[quote=CA renter]BG, I don’t even think we need to worry about the inherited aspect of Prop 13, as long as it was for a **single primary residence,** but do think that we need to allow people to EITHER:
-retain the Prop 13 basis and disallow the stepped-up cost for cap gains upon sale
OR
-allow the heirs to step up the cost basis for cap gains, and use this value for property taxes.
It has to be one or the other. It is totally wrong that heirs get to use their ancestors’ cost basis for property taxes, and then use the stepped-up value for cap gains…[/quote]
I agree with this, given the current realities.

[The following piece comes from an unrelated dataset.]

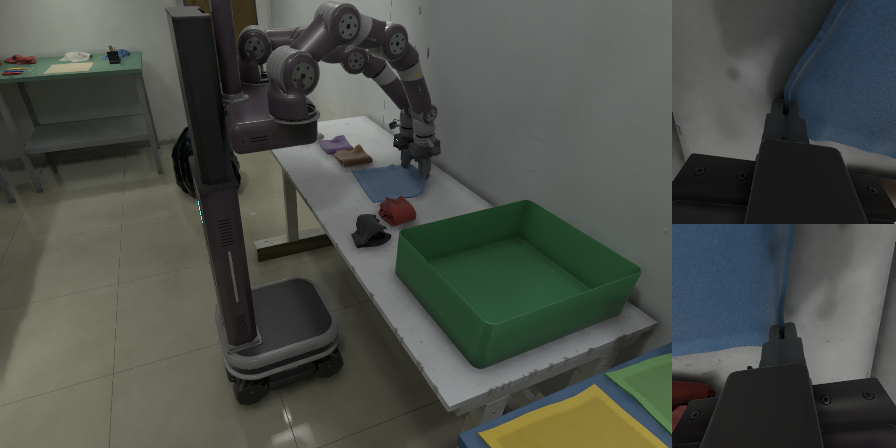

But fundamentally, I believe Props 58 and 193 should be repealed, as they are NOT in keeping with the original intent of Prop 13, which was to keep seniors from being taxed out of their homes. An able-bodied young parent with minor children (heavily using public school services and all other local services) can ostensibly “inherit” a primary residence and in doing so “inherit” the same assessment (+2% snnually) of the parent/grandparent who left it to them. They often have the means to pay the tax based upon the stepped-up basis upon death being equal to the *new* assessment … but … they aren’t required to and never will be as long as they own the property. It’s a “loophole” which amounts to unjust enrichment (to varying degrees) at the expense of similarly-situated taxpayers who purchased their properties after April 1978. This “loophole” will go on into perpetuity and will have the effect of keeping the vast majority of CA’s most valuable and best-located properties off the market. There is LITTLE TO ZERO INCENTIVE for these longtime owners (or their heirs) to EVER sell … unless they have no heirs to leave their property to or none of them want the property upon their deaths (rare).

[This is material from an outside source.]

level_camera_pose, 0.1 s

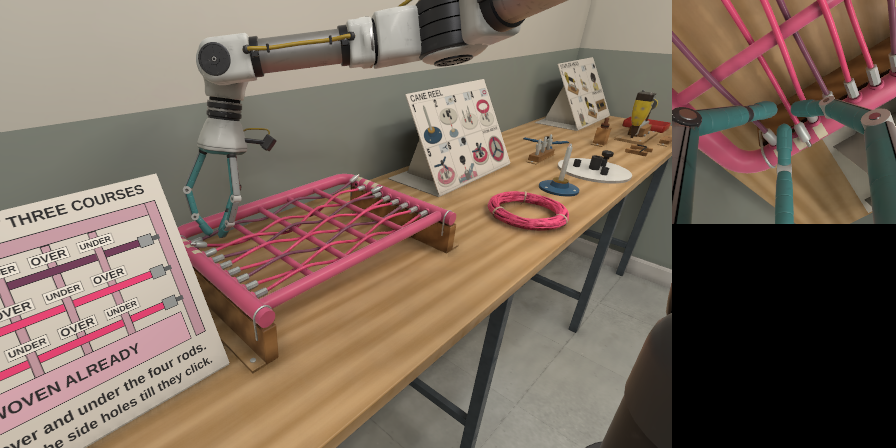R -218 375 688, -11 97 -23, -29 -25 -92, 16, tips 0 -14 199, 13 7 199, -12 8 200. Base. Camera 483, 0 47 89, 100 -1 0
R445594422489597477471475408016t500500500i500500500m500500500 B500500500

A Prop-13 protected tax bill for a ~1600 sf SFR in a “working class” area of SD was currently about $368 at the time of a 2011 death. 1.02 x $368 = $375 (heir’s tax bill for 2012) …. and so on. Their assessments are coming from such a low floor that it will likely never come close to hitting their property’s fair market value in their lifetimes!
The fallout of Props 58 and 193 have had the unintended consequences of severely reducing CA’s city, county and school budgets and Teeter funds (which run the courts and prisons), and are/will be playing a HUGE role in eventually bankrupting our state!
This problem, created by our (misguided) Legislature in the 80’s, is not small. A HUGE AMOUNT of property owners have availed themselves of these perks and will continue to do so with nearly every death of a longtime CA property owner.
Prop 13 (as it applies to the original owners who still own the same property today, will eventually become moot with the deaths of its last beneficiaries (approx 2040), assuming Props 58 and 193 are repealed.
Repeal of Props 58/193 would go a long way in getting CA out of the fiscal “black hole” it has managed to get itself into, IMO.